Gradually the various classes of society began wearing tunics of silk, and silk came into more general use. As well as being used for clothing and decoration, silk was quite quickly put to industrial use by the Chinese. This was something which happened in the West only in modern times. Silk, indeed, rapidly became one of the principal elements of the Chinese economy. Silk was used for musical instruments, fishing-lines, bowstrings, bonds of all kinds, and even rag paper, the word's first luxury paper. Eventually even the common people were able to wear garments of silk.

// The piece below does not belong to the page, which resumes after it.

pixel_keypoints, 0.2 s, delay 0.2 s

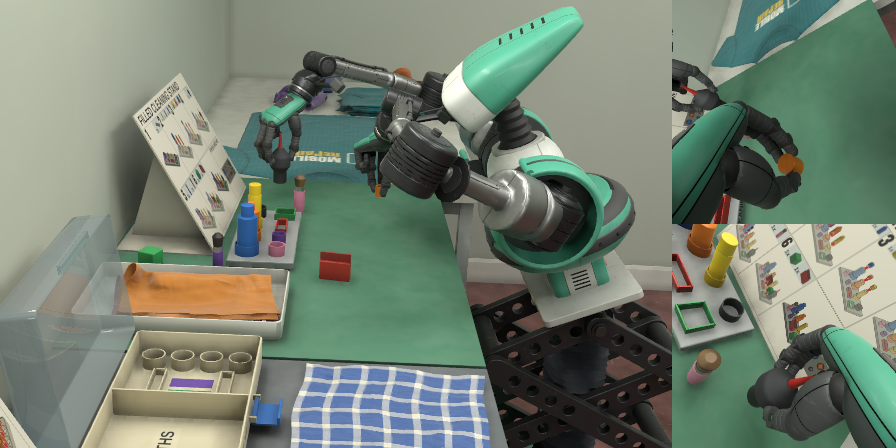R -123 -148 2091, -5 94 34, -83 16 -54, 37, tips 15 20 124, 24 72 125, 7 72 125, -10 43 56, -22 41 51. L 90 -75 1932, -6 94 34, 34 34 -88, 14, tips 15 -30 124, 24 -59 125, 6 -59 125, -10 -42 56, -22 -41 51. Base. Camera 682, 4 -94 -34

During the Han Dynasty, silk ceased to be a mere industrial material and became an absolute value in itself. Farmers paid their taxes in grain and silk. Silk began to be used for paying civil servants and rewarding subjects for outstanding services. Values were calculated in lengths of silk as they had been calculated in pounds of gold. Before long it was to become a currency used in trade with foreign countries. This use of silk continued during the Tang as well. It is possible that this added importance was the result of a major increase in production. It found its way so thoroughly into the Chinese language that 230 of the 5,000 most common characters of the mandarin "alphabet" have silk as their "key".
A SECRET OUT TO THE WORLD
In spite of their secrecy, however, the Chinese were destined to lose their monopoly on silk production. Sericulture reached Korea around 200 BC, when waves of Chinese immigrants arrived there. Silk reached the West through a number of different channels. Shortly after AD 300, sericulture traveled westward and the cultivation of the silkworm was established in India.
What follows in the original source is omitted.